Details can be found at: "Arquivo Souza Costa, CPDOC-FGV, pasta indexada como SC1934.03.15" in the Brazilian Archives.
Just mentioning that putting that search key into Google will point you to a 2020 PhD Thesis on Brazilian military shipbuilding, named "Construir navios é preciso, desistir não é preciso: a construção naval militar brasileira nas décadas de 1930 e 1940" ('Building ships is needed, giving up isn't needed: Brazilian military shipbuilding in the 1930s and 1940s'), which should give you plenty of information on that topic, as it is a 429-page thesis; it will take a while to fully digest the information. As for the folder itself, one will have to run through some hooops with the National Archive to get to it.

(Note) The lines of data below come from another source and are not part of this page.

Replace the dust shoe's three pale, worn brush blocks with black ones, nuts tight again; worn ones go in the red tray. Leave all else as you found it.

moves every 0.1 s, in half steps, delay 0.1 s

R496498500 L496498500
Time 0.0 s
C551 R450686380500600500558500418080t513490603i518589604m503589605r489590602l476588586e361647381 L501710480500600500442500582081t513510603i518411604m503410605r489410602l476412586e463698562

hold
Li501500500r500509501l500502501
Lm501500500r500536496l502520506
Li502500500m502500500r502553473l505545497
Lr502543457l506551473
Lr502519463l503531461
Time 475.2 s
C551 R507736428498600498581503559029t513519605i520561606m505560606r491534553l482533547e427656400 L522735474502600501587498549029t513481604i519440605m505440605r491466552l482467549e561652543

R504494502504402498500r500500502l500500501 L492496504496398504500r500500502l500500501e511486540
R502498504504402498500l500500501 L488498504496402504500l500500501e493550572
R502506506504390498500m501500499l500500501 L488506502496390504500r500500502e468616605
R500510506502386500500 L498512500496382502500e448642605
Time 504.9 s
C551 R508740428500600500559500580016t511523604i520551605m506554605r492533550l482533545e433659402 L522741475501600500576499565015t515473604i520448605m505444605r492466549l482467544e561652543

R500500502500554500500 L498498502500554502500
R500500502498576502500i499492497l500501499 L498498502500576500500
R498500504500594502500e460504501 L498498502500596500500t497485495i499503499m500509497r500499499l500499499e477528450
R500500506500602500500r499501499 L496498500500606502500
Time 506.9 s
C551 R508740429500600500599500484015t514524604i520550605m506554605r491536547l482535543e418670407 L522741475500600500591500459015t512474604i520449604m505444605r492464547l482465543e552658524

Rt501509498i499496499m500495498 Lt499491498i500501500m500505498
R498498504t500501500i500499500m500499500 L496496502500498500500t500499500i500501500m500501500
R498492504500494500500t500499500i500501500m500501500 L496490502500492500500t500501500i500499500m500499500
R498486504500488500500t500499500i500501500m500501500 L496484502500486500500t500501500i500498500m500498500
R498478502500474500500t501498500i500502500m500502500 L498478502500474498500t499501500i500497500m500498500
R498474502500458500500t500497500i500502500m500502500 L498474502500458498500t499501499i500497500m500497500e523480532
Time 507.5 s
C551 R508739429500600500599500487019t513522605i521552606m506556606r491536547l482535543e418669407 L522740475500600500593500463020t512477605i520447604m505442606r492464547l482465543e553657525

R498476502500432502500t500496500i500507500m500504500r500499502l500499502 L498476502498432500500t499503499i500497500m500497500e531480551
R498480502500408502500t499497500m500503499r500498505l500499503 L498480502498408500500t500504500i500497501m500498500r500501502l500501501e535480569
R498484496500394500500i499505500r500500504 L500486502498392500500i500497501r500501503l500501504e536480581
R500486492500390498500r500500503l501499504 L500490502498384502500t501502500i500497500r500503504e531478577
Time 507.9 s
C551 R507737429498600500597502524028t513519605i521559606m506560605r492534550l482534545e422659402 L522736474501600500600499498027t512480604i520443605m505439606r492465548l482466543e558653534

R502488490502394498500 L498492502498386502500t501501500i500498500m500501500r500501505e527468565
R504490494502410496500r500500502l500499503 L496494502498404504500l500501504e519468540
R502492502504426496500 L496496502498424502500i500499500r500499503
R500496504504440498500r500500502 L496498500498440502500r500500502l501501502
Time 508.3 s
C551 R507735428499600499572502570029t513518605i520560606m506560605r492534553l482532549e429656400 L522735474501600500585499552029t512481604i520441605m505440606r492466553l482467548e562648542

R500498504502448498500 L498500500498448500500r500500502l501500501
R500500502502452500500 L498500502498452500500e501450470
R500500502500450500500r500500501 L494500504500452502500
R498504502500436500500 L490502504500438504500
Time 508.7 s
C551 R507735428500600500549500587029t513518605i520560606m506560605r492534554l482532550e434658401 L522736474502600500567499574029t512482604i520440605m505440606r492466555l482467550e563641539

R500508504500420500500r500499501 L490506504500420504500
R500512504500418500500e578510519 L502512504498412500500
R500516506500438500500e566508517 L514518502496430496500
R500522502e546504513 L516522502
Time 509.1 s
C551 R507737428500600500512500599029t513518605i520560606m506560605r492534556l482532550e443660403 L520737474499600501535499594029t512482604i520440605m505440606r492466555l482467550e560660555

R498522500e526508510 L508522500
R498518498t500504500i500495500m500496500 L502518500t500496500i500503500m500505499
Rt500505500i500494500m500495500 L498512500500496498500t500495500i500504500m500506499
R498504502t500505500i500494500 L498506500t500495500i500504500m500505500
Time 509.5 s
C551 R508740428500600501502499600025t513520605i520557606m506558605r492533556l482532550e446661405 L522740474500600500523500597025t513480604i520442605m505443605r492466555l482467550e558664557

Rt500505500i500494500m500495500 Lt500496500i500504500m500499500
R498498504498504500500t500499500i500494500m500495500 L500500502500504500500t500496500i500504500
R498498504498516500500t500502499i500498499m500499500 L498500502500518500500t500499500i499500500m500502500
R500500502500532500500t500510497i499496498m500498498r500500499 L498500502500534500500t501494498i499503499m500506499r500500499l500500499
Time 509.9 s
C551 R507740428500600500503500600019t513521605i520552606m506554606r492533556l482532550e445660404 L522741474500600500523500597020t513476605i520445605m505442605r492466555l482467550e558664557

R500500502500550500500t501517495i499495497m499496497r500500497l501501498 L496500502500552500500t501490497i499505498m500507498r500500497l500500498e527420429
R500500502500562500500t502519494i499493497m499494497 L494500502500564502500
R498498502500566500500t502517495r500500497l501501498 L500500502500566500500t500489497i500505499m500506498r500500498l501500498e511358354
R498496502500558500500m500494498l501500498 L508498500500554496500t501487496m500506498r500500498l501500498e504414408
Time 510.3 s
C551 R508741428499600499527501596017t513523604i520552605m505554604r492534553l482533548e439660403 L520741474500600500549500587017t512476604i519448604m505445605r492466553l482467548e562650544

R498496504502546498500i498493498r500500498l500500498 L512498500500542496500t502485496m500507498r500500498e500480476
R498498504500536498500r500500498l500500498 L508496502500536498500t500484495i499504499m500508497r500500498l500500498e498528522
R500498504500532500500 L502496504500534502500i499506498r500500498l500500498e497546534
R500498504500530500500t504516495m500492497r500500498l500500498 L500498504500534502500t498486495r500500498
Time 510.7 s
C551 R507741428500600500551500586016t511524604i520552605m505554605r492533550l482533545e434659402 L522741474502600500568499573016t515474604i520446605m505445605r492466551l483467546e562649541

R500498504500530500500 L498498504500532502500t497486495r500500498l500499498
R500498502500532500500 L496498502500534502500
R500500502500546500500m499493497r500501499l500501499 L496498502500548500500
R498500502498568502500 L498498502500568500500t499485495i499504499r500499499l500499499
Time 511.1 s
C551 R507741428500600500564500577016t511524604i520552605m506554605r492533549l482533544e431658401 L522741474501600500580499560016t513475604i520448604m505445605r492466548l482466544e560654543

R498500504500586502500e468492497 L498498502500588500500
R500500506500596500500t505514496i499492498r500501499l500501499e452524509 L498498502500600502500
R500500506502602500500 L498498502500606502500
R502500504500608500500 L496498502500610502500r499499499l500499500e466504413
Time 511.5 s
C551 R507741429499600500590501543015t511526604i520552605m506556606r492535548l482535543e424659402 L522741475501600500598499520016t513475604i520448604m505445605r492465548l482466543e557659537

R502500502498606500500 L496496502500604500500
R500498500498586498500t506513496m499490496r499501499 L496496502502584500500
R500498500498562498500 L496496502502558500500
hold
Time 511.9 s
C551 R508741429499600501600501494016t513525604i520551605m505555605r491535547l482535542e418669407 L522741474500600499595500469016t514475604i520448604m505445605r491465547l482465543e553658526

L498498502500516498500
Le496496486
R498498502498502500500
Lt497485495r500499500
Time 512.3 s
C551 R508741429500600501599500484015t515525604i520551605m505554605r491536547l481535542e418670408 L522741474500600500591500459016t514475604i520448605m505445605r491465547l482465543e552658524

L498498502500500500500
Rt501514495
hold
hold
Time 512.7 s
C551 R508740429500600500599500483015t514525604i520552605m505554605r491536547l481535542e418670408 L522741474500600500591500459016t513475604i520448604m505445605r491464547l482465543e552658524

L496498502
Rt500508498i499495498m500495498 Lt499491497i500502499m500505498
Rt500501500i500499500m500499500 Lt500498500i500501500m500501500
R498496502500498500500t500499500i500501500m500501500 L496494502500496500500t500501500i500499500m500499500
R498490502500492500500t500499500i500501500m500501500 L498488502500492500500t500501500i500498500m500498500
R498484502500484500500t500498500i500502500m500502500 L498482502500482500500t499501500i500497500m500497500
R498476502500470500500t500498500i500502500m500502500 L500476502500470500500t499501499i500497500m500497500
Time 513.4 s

Read the relevant pages today. BTW, the "pasta indexada como SC1934.03.15" is a folder with many(some 600) documents of the Brazilian Finance Ministry regarding how to fund those ships.
Some more details on the 1932 Plan:
- Cruisers, as stated before, were supposed to displace 8,500 T and have 6 *-inch guns;
- Destroyers were as stated by COLDOWN;
- 4 of the submarines were to displace around 900 T and have 8 torpedo tubes and a 4-inch gun, while the other 2 were to displace up to 800 T and carry 42 mines(as well as lighter armament than the other submarines);
- Brazil negotiated the purchase of ships with Great Britain, the USA and Italy, mainly;
- The Italians wanted to receive money(pounds sterling, I assume), instead of doing something like the Aski Mark scheme the Germans did when dealing with Brazil, so Brazil only bought submarines from them;
- US negotiations started with Brazil trying to get
Omaha-class cruisers(the thesis says 'up to 10 cruisers of the class', so Brazil was going for the whole class - wonder how they would crew them). That plan didn't go through, for many reasons, including the fact the US Navy decided to keep them in service. Roosevelt offered, as compensation, the lease of 6
Wickes/
Clemson-class DDs; when that plan became public, it faced opposition from the US Congress, Argentina and Britain;
- As a result(as already widely-known), Brazil bought the plans for
Mahan-class DDs, to be built in Brazil, and 6 British H-class DDs. Many in the Brazilian Navy thought building a simpler design(like the H-class being built in the UK) would be more suited for construction in Brazil, something that(with the acquisition of the Brazilian destroyers by the British) would lead to the A-class DDs that would later be built.